The World Health Organization (WHO) issued new guidelines last week that recommend that mass administration of azithromycin be considered for children younger than 1 year in some sub-Saharan countries with high childhood mortality.
The WHO says the intention of the guidelines is to improve childhood survival in these settings and that the evidence suggests the infant lives saved in these settings outweigh the potential harms. But it also acknowledged that the risk of promoting antimicrobial resistance (AMR) is a potential harm that needs to be monitored. It recommended against universally implementing mass azithromycin administration for children in low- and middle-income countries.
The recommendations, issued by the WHO's Guideline Development Group (GDG), are based on the evaluation of evidence on the effect of mass distribution of azithromycin in children. Key to shaping the assessment were the results of three randomized clinical trials conducted in Ethiopia, Malawi, Niger, Tanzania, Mali, and Burkina Faso—countries with high under-5 mortality rates. Altogether, the studies involved 230,000 children.
The first of these trials, conducted in 2006 and 2007 in Ethiopia, found that mass distribution of azithromycin through a program to eliminate trachoma, a bacterial eye infection, nearly halved the risk of death in children ages 1 to 9. The second, known as the MORDOR (Macrolides Oraux pour Réduire les Décès avec un Oeil sur la Résistance) trial, found that twice-a-year doses of azithromycin in children ages 0 to 5 was associated with a 14% reduction in childhood deaths in rural communities in Niger, Tanzania, and Malawi, though the most significant impact was in Niger.
The third trial, which assessed mass distribution of azithromycin in combination with seasonal malaria preventive treatment in Mali and Burkina Faso, found no reduction in the composite outcome of hospitalization or mortality.
The intervention had no effect, in any of the studies, on acute respiratory infections, malaria, or hospitalizations but did result in a lower incidence of diarrhea in children 1 to 18 months. Analysis of data on the potential impact on AMR was less clear. Adverse effects were found to be mostly gastrointestinal.
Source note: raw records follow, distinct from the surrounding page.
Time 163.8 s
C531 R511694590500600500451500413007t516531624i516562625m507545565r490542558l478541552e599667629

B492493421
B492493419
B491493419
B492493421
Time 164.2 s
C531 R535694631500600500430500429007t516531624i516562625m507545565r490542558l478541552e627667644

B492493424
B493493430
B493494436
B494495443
In view of the inconsistencies in the mortality results and the potential for resistance, the GDG recommended against universal mass distribution of azithromycin for children younger than 5. But because subgroup analyses of the largest trial (the MORDOR trial) showed a greater beneficial effect in children younger than 1, and the overall risk of death was substantially higher in infants than in older children in all of the studies, the GDG concluded that mass distribution of azithromycin should be considered for children ages 1 to 11 months in sub-Saharan African settings where infant mortality is greater than 60 per 1,000 live births or under-5 mortality is greater than 80 per 1,000 live births.
"The GDG considered that the evidence for reduction of childhood mortality was particularly compelling in the case of infants under 1 year of age," the WHO said. "Their rationale for this narrow age range was that the intervention should be targeted at the subgroup in which the greatest benefit was observed, and its application limited to a smaller number of individuals in the community."
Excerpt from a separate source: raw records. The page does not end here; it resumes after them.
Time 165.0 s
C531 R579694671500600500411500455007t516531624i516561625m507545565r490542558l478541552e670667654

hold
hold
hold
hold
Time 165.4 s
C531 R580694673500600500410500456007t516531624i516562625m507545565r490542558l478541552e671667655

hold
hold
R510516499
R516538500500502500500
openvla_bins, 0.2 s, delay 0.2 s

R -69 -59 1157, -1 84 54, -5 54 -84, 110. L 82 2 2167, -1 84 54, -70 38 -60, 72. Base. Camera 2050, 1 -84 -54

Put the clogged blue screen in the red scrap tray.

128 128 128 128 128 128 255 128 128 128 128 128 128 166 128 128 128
The GDG is recommending continuous monitoring of infant and child mortality and AMR if countries go ahead with the intervention, and the WHO says locally appropriate consent should be sought. The guidelines will be revised within 2 to 3 years based on review of additional data.
Targeted approach is untested
Thomas Lietman, MD, an ophthalmologist at the University of California at San Francisco who was involved in the trial in Ethiopia and the MORDOR trial, said he thinks the rationale for the WHO's targeted approach is clear: the best-observed effect in the MORDOR trial was among 1- to 11-month-olds, infants are the highest-mortality age-group in sub-Saharan countries, and excluding children ages 1 to 5 will likely select for less antibiotic resistance.
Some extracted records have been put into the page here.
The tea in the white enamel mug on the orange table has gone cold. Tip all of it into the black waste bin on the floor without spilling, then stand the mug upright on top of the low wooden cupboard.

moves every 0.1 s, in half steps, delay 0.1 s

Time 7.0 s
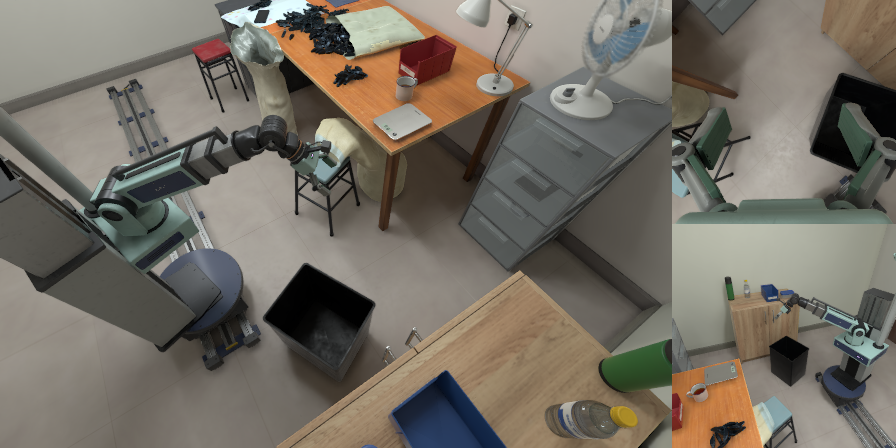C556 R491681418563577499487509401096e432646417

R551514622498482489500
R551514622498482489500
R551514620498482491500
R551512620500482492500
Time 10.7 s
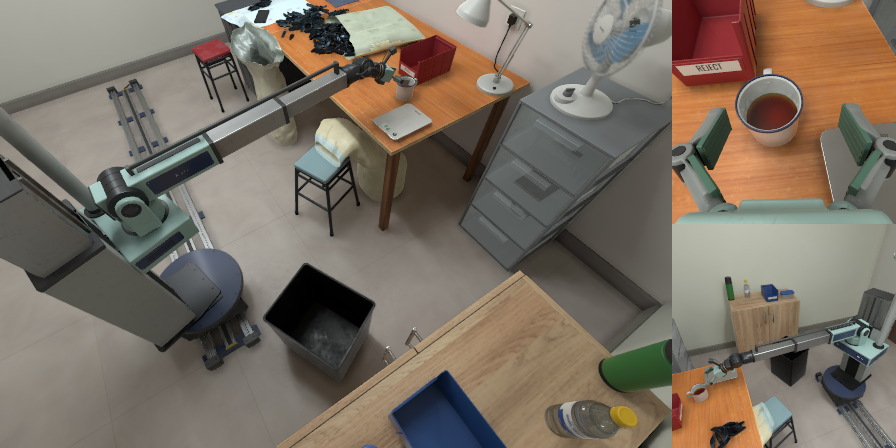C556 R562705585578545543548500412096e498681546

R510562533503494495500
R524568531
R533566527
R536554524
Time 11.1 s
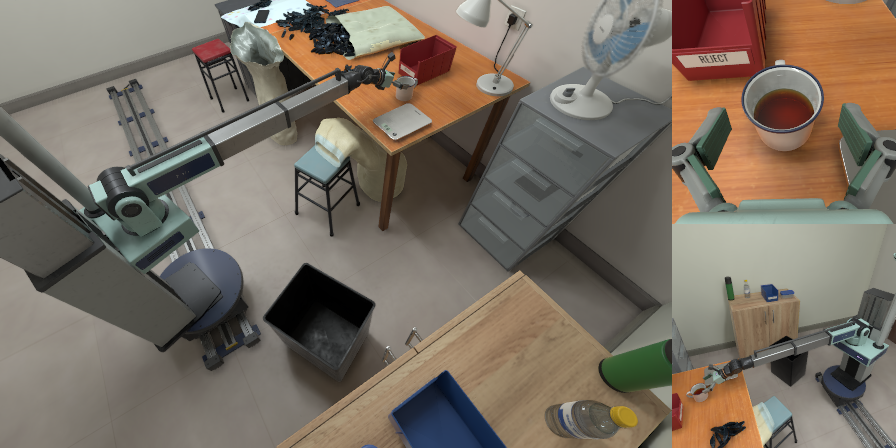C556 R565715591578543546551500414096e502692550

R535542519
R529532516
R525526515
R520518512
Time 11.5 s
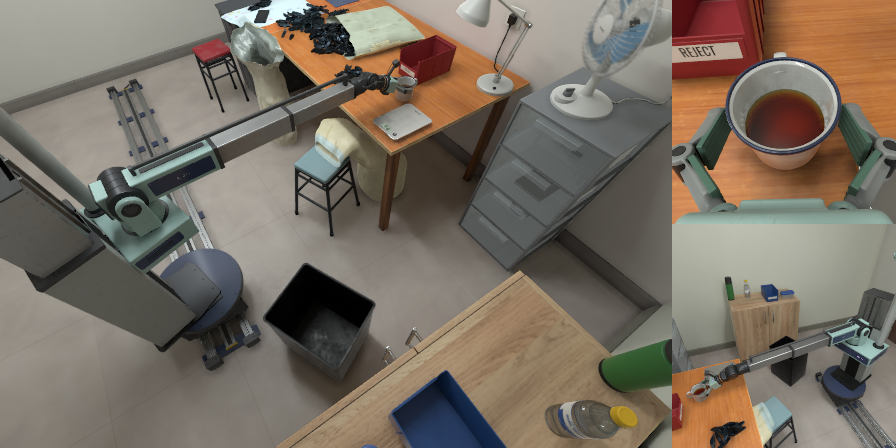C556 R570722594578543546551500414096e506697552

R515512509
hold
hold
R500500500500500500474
But he also pointed out that biannual distribution to children ages 1 to 11 months has never been tested and that concerns about the emergence of AMR should be put into context. For example, trachoma programs, which administer azithromycin to all children older than 6 months and likely exert a higher selection pressure for resistance, have not promoted clinically significant levels of azithromycin resistance.
"Trachoma programs have given nearly a billion doses so far without a resistance crisis," Lietman said in an email.
In addition, he noted that evidence from an offshoot of the MORDOR trial conducted in Niger—evidence not included in the GDG review—indicates some emergence of resistance but not as much as has been associated with trachoma prevention programs.
Lietman said what struck him most was how quickly the WHO issued the guidelines, given that much of the evidence is so recent.
"Largely based on a trial published in 2018, the WHO committee met in early 2019 and issued conditional guidelines in 2020," he said. "That's extremely fast, and speaks to the importance of reducing childhood mortality now, rather than waiting for another decade of studies."